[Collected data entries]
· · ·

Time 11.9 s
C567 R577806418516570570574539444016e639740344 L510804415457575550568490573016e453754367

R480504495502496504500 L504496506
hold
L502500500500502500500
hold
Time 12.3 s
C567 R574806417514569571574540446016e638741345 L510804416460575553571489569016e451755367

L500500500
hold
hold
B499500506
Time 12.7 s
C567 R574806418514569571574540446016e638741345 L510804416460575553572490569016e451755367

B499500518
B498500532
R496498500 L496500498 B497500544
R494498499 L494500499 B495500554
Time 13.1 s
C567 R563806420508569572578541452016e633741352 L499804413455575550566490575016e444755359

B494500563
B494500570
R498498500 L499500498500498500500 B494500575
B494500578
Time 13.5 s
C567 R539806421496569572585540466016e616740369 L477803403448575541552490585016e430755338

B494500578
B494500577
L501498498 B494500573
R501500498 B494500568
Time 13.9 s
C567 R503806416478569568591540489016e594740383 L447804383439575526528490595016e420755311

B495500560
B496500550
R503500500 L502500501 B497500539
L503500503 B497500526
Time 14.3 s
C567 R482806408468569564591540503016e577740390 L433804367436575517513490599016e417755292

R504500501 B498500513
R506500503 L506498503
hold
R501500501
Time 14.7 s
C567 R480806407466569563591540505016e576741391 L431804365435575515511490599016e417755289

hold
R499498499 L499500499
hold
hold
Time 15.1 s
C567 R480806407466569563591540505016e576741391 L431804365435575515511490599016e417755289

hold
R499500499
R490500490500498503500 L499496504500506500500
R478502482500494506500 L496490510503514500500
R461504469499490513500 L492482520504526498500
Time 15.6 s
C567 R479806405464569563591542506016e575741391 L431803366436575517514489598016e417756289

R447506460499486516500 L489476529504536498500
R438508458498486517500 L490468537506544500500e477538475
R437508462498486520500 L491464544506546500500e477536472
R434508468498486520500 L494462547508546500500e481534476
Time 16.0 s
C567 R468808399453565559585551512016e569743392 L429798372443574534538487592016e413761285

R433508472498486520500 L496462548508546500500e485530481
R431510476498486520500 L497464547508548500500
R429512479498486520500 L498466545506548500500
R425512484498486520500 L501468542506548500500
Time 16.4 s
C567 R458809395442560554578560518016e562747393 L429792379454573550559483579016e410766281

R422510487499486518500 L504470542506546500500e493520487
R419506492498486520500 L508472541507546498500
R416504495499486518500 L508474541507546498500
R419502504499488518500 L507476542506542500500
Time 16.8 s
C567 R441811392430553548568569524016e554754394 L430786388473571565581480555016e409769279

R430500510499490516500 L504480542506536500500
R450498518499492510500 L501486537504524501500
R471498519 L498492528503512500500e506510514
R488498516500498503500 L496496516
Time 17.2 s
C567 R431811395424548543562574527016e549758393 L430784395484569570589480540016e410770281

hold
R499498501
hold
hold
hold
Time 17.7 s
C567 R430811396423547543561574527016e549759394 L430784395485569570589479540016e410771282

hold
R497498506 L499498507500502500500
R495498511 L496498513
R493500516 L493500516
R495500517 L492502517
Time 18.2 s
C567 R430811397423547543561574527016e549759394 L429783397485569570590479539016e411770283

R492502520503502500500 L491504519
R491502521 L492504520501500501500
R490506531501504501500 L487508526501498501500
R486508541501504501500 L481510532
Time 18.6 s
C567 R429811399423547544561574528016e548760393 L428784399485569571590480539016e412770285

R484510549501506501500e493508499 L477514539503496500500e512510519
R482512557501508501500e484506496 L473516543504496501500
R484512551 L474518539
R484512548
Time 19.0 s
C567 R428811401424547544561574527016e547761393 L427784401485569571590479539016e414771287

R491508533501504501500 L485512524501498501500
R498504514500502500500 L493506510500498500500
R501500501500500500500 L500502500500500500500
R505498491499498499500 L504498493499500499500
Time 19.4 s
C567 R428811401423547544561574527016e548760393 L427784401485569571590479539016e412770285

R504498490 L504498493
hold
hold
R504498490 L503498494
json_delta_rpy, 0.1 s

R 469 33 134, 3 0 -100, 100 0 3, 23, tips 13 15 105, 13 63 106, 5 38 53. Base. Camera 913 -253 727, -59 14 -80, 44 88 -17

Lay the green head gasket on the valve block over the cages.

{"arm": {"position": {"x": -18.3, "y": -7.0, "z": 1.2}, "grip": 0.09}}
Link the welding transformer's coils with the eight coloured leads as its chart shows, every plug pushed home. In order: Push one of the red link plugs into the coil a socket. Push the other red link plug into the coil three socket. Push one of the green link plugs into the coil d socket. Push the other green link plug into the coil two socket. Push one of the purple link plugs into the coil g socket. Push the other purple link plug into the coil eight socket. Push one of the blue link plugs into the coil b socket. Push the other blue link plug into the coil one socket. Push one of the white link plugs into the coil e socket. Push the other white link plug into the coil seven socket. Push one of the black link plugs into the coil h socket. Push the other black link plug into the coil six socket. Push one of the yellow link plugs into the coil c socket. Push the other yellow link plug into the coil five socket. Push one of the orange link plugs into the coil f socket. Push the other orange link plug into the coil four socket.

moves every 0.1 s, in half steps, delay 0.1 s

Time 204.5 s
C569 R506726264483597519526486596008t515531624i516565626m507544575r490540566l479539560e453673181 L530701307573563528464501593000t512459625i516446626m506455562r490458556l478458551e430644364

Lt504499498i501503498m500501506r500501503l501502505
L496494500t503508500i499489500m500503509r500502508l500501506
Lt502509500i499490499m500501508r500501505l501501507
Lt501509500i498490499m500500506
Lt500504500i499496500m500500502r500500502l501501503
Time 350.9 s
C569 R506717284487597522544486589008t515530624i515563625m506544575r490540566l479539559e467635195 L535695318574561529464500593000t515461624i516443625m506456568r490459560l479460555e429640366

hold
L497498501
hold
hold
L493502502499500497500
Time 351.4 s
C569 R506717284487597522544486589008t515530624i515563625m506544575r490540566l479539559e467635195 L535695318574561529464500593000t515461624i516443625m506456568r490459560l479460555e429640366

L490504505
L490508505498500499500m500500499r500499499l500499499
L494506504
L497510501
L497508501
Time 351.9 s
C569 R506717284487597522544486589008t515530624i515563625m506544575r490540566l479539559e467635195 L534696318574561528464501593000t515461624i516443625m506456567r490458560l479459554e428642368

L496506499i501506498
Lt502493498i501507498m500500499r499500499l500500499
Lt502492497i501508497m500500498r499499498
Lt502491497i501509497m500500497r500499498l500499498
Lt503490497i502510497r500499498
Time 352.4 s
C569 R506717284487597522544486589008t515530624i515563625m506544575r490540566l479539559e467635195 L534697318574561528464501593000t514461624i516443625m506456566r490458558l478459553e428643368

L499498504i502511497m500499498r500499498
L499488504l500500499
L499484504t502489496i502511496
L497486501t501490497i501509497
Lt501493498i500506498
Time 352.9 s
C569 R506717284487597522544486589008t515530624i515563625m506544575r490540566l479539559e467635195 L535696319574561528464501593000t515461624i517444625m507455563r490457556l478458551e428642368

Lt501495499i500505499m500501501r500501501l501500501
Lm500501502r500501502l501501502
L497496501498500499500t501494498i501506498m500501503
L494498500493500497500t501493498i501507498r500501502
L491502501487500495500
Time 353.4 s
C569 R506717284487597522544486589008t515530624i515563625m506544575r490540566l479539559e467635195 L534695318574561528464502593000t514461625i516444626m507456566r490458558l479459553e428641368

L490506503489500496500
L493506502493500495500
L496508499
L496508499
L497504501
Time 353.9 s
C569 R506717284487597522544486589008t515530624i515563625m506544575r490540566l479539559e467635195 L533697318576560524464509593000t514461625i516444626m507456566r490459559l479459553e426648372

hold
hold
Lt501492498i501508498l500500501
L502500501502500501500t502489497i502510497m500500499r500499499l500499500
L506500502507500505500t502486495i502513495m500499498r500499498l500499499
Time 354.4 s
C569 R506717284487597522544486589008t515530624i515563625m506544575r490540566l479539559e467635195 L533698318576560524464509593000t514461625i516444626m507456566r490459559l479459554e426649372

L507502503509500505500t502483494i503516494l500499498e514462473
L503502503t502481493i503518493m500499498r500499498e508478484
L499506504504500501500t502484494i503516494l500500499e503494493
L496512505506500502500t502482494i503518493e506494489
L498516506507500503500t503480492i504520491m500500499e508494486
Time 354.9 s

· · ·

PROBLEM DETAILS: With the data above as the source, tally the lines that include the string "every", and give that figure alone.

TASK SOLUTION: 2